В 1921 году она вернулась на виллу «Фалленштайн», Эльза Яффе, чей муж умер в 1921 году, в 1925 году тоже возвратилась туда, где начиналась история их отношений с Вебером, и обе они вместе с Миной Тоблер на протяжении всей своей жизни поддерживали память о Вебере, не позволяя предать забвению «легенду Гейдельберга». Когда философ Герман Глокнер в 1919 году приехал устраиваться в Ruperta Carola[744], почти все, с кем ему приходилось беседовать, говорили о Гейдельберге как о месте, где больше не живет Макс Вебер. Особенно сильно это проявлялось в разговорах с психологом и философом Карлом Ясперсом, которого Глокнер справедливо называет апостолом Вебера. Ясперс не сильно интересовался социологией, однако уже в своей «Психологии мировоззрений» он писал о веберовской концепции идеальных типов как о «теории в гуманитарных науках». Макс Вебер был для него философом и типичным примером интеллектуала, «живым законом», авторитетом, «умевшим очень надежно, незаметно, исподволь направлять ход разумных дискуссий — [человеком], мышление которого давало прочную основу для глубочайшего понимания современной ситуации и позволяло судить о […] событиях и достижениях познания». Вот и зажжены первые жертвенные свечи — в память о харизматике[745].
Если бы все этим и ограничилось, то влияние Вебера не вышло бы за пределы узкого круга лиц. Что это все же произошло, объясняется, как ни странно, тем, что никто не мог точно сказать, в чем именно заключалось значение веберовского наследия. Внушительный корпус его работ допускал самые разные интерпретации. То, что Ясперс хотел сделать из Вебера философа, было только началом. Несколько лет спустя эмигрировавший в Америку политический философ Лео Штраусс предложил диаметрально противоположную интерпретацию. С его точки зрения, Вебер был величайшим представителем того релятивистского типа мышления, который как раз отрицает всякую возможность философского разума. Ибо если все ценности равны между собой, а конфликт между ними может быть решен не путем познания, а только в результате социальной борьбы, то неизбежен «вывод, что разум не в состоянии решить проблему выбора между злым, банальным или бессмысленным и их противоположностью». Единственное, чего не приемлет Вебер, — это жизнь вообще без идеалов, а такая этика сводится к императиву: «Чему–то ты должен отдать предпочтение». Как не без иронии пишет Штраус, для такого долженствования «исполнение полностью гарантировано самим бытием», ибо жить — значит отдавать чему–то предпочтение. То, что сам Вебер предпочел приятному самообману и удобной трусости интеллектуальную честность и политическую честь, свидетельствует о нем как о благородном нигилисте, но ничего не говорит о том, как он пришел к пониманию этих добродетелей[746].
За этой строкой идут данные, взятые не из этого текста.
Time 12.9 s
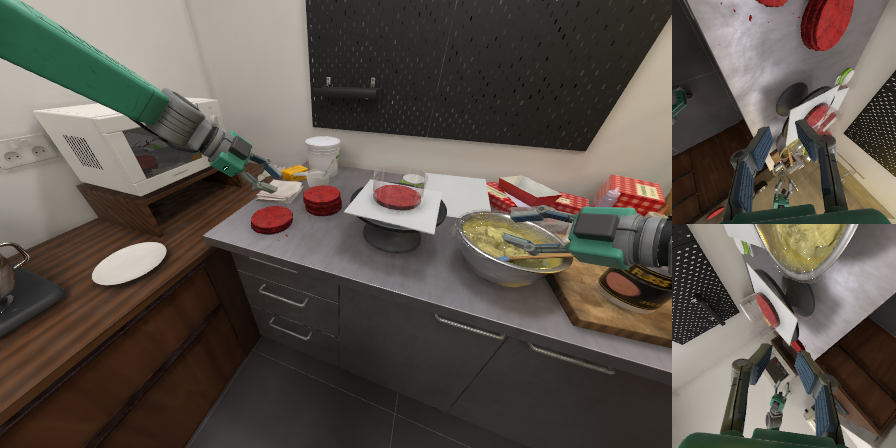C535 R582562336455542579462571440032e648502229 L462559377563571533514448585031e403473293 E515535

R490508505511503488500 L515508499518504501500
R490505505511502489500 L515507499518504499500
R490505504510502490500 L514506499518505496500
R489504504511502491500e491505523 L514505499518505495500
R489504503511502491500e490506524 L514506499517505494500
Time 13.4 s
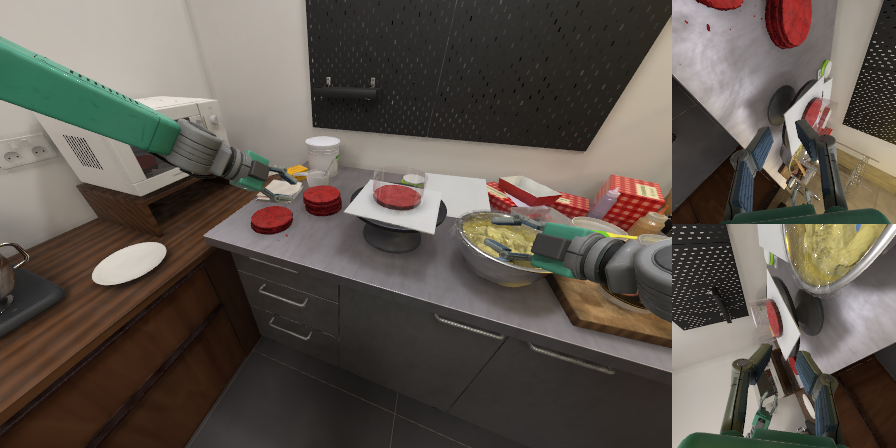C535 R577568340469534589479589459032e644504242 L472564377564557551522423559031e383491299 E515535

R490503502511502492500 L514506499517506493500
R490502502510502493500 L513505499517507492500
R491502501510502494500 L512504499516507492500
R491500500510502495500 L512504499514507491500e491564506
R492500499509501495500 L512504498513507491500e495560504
Такие противоположные интерпретации типичны для истории веберовского влияния. Сегодня, к примеру, многие считают его отцом «индивидуалистского» метода в социальных науках, борцом против собирательных понятий, который неизменно ставил вопрос об интересах и мировоззрениях или, другими словами, мотивах отдельных акторов, не давая провести себя тем, кто настаивал на существовании «общества». На возникновение такой трактовки повлияло в первую очередь его определение социологии как «науки, стремящейся, истолковывая, понять социальное действие и тем самым каузально объяснить его процесс и воздействие». Если задуматься над этим предложением и особенно над «тем самым» в нем, остается только удивляться, как оно вообще могло быть написано в эпоху, когда еще большая знаменитость того же поколения в лице Зигмунда Фрейда утверждала нечто совершенно противоположное: мотивы акторов, т. е. то, что может быть понято и «прочувствовано» после совершения действия, как раз не являются его причиной. Для Вебера же это всего лишь «пограничный случай истолкования смыслов».